Comme nous l’avons déjà signalé, un plongeur grec, Elias Stadiatis, a découvert l’épave d’un ancien cargo en 1900 au large de l’île d’Anticythère en Grèce. Lui et d’autres plongeurs ont récupéré toutes sortes d’objets du navire. Un an plus tard, un archéologue du nom de Valerios Stais étudiait ce qu’il pensait être un morceau de roche récupéré de l’épave lorsqu’il a remarqué qu’il y avait une roue dentée encastrée dedans. Il s’est avéré qu’il s’agissait d’un ancien dispositif mécanique. Le mécanisme d’Anticythère est désormais conservé au Musée archéologique national d’Athènes.

En 1951, un historien des sciences britannique du nom de Derek J. de Solla Price a commencé à étudier le fonctionnement théorique de l’appareil. En se basant sur des photographies aux rayons X et aux rayons gamma des fragments, Price et le physicien Charalambos Karakalos ont publié un article de 70 pages en 1959 dans les Transactions of the American Philosophical Society. Sur la base de ces images, ils ont émis l’hypothèse que le mécanisme avait été utilisé pour calculer les mouvements des étoiles et des planètes, ce qui en ferait le premier ordinateur analogique connu.

Le mécanisme d'Anticythère a inspiré le titre
Agrandir / Le mécanisme d’Anticythère a inspiré le « Cadran du destin » dans un film d’Indiana Jones de 2023.

Disney/Lucasfilm

Michael Wright, alors conservateur du département de génie mécanique au Science Museum de Londres, a fait la une des journaux en 2002 avec de nouvelles images aux rayons X plus détaillées de l’appareil prises par tomographie linéaire. L’analyse plus approfondie de Wright a révélé un engrenage central fixe dans la roue principale du mécanisme, autour duquel d’autres engrenages mobiles pouvaient tourner. Il en a conclu que l’appareil avait été spécifiquement conçu pour modéliser le mouvement « épicycloïdal », conformément à la notion grecque antique selon laquelle les corps célestes se déplaçaient selon des schémas circulaires appelés épicycles. (C’était avant Copernic, donc le point fixe autour duquel ils se déplaçaient était censé être la Terre.)

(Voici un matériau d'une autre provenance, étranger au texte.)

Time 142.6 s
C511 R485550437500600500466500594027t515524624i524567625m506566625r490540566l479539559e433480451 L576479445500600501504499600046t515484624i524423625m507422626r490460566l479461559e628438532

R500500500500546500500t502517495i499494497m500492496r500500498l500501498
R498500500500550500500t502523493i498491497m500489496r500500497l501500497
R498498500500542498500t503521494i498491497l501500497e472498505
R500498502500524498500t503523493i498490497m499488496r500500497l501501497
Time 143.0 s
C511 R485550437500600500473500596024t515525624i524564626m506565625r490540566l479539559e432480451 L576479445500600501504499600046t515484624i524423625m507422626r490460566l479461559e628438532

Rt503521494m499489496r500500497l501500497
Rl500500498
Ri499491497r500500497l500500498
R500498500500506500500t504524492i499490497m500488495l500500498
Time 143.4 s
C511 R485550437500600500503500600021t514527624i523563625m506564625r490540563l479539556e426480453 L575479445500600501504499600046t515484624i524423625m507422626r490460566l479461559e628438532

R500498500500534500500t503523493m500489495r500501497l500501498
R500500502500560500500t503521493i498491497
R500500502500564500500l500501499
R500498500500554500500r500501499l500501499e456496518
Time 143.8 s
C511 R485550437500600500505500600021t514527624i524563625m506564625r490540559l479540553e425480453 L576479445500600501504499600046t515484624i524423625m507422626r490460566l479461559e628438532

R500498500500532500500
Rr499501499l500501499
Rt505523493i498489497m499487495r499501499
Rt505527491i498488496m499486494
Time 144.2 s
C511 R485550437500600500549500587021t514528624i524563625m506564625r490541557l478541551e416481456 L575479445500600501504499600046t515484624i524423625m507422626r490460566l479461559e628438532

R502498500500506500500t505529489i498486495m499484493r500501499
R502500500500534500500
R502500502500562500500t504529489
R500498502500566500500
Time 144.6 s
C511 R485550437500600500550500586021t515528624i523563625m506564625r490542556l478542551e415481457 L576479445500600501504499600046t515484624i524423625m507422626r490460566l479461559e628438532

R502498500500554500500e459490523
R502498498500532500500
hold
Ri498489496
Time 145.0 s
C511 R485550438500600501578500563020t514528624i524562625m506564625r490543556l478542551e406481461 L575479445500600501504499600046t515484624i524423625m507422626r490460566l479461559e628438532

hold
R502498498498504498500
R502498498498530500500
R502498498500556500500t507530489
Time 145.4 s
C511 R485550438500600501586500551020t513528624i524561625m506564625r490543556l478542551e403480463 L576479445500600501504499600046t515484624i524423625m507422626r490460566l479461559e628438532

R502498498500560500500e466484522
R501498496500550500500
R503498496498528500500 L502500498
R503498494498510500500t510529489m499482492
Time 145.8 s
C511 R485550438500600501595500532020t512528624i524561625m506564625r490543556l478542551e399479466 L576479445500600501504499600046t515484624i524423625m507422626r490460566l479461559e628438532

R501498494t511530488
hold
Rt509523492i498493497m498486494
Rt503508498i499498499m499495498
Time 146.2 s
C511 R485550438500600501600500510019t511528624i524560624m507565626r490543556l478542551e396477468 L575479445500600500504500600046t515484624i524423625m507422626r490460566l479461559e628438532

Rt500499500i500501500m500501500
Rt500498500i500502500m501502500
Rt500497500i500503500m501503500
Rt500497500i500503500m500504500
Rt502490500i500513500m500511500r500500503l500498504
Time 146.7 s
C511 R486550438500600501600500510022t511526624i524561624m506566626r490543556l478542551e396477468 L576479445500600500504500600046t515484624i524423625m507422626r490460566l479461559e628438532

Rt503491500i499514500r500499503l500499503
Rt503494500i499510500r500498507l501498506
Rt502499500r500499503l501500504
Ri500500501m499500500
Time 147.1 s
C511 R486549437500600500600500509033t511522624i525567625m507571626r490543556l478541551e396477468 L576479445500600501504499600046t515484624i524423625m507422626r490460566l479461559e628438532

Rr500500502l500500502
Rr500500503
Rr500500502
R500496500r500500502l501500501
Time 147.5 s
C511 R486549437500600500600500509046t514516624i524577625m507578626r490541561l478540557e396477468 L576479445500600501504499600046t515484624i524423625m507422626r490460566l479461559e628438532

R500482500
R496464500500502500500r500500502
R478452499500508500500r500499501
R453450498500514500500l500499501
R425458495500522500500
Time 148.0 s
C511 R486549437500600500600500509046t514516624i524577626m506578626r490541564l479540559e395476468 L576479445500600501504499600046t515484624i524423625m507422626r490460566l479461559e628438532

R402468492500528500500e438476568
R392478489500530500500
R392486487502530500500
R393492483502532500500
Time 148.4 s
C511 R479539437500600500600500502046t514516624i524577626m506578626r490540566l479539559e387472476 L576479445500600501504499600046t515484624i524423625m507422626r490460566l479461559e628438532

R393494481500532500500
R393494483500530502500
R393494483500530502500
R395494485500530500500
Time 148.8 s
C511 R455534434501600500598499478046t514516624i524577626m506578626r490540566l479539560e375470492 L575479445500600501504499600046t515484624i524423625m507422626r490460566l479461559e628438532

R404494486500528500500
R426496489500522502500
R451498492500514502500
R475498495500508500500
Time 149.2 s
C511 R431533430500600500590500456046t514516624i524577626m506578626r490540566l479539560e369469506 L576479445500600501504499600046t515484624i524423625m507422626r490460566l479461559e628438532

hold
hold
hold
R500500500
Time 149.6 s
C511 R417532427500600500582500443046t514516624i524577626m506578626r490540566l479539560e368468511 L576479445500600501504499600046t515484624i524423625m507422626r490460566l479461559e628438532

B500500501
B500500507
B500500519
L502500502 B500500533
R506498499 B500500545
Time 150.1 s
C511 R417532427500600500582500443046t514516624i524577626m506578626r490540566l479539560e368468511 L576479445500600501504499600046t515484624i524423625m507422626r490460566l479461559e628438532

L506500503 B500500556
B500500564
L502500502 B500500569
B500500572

En 2021, une équipe interdisciplinaire de l’University College London (UCL), dirigée par l’ingénieur en mécanique Tony Freeth, professeur honoraire à l’University College London, a présenté un nouveau modèle informatique, révélant une représentation éblouissante du cosmos grec antique. Les efforts de l’équipe se sont appuyés sur les travaux de Wright dans le cadre du projet de recherche en cours sur le mécanisme d’Antikythera, qui a entrepris une imagerie à rayons X 3D plus avancée avec l’aide de X-Tek Systems au Royaume-Uni et de Hewlett-Packard, entre autres. Ces images ont révélé beaucoup plus de la transcription grecque originale, confirmant qu’il s’agissait d’un ordinateur astronomique utilisé pour prédire les positions des corps célestes dans le ciel. Il est probable que le mécanisme d’Antikythera comptait autrefois 37 engrenages, dont 30 subsistent, et que sa face avant comportait des graduations indiquant le cycle solaire et le zodiaque, ainsi que des pointeurs pour indiquer les positions du Soleil et de la Lune.